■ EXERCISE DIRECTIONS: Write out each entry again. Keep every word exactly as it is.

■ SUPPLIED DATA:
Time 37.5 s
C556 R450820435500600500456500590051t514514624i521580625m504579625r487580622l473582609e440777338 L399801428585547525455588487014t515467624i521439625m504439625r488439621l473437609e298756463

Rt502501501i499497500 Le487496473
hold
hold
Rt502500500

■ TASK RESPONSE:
Time 37.5 s
C556 R450820435500600500456500590051t514514624i521580625m504579625r487580622l473582609e440777338 L399801428585547525455588487014t515467624i521439625m504439625r488439621l473437609e298756463

Rt502501501i499497500 Le487496473
hold
hold
Rt502500500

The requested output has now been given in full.